Although illustrative preferred embodiments have been described herein in detail, it should be noted and will be appreciated by those skilled in the art that numerous variations may be made within the scope of this invention without departing from the principle of this invention and without sacrificing its chief advantages. The terms and expressions have been used as terms of description and not terms of limitation. There is no intention to use the terms or expressions to exclude any equivalents of features shown and described or portions thereof and this invention should be defined in accordance with the claims which follow.

Claims

What is claimed:

1. A charging rack for receiving shaped bodies made of ceramic and glass-ceramic materials which are baked in a furnace, the charging rack having the shape of a grid and comprising: a frame assembled from a plurality of frame members; and a plurality of supporting parts operatively connected to the frame, and whereby the frame members and supporting parts are manufactured from heat-resistant materials, wherein the members of the frame are produced from a dispersion-hardened iron- or nickel-based alloy, and the supporting parts are produced from the group consisting of the same dispersion-hardened iron- or nickel-based alloy as the frame member, silicon carbide, an oxide-ceramic material, a superalloy, or steel.

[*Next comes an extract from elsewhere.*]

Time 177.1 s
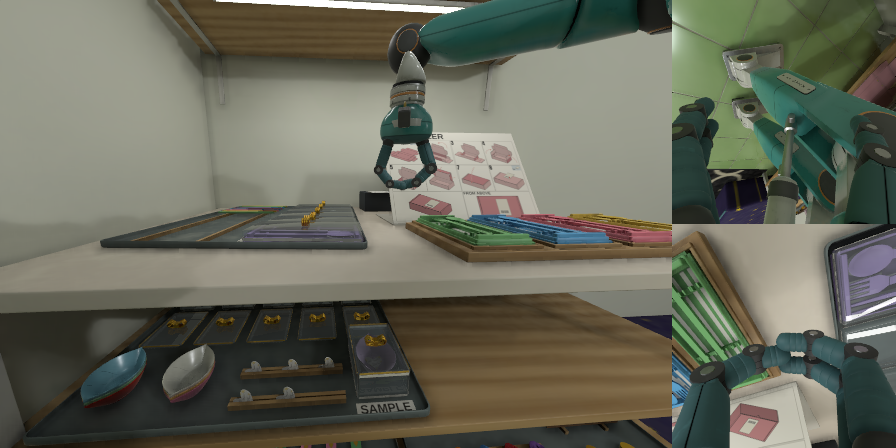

2. The charging rack according to claim 1, wherein the dispersion-hardened iron-based alloy comprises 10 to 40% Cr, 2 to 10% Al, 0 to 5% Ti, 0 to 10% Mo, 0 to 5% W, 0.1 to 2% Al₂ O₃, ZrO₂, La₂ O₃ and/or Y₂ O₃, the balance Fe.

3. The charging rack according to claim 1, wherein the dispersion-hardened nickel-based alloy comprises 10 to 40% Cr, 0.1 to 4% Al, 0 to 10% Mo, 0 to 5% W, 0 to 5% Ti, 0.1 to 2% Al₂ O₃, ZrO₂, La₂ O₃ and/or Y₂ O₃, the balance Ni.

4. The charging rack according to any one of claims 1 to 3, wherein the members and supporting parts comprising the dispersion-hardened alloys are joined to each other by one or more welds.

5. The charging rack according to claim 4, further comprising connecting means for connecting the supporting parts to the frame.

6. The charging rack according to claim 5, wherein the connecting means detachably connect the supporting parts to the frame.

7. The charging rack according to any one of claims 1 to 3, further comprising connecting means for connecting the supporting parts to the frame.

8. The charging rack according to claim 7, wherein the connecting means detachably connect the supporting parts to the frame.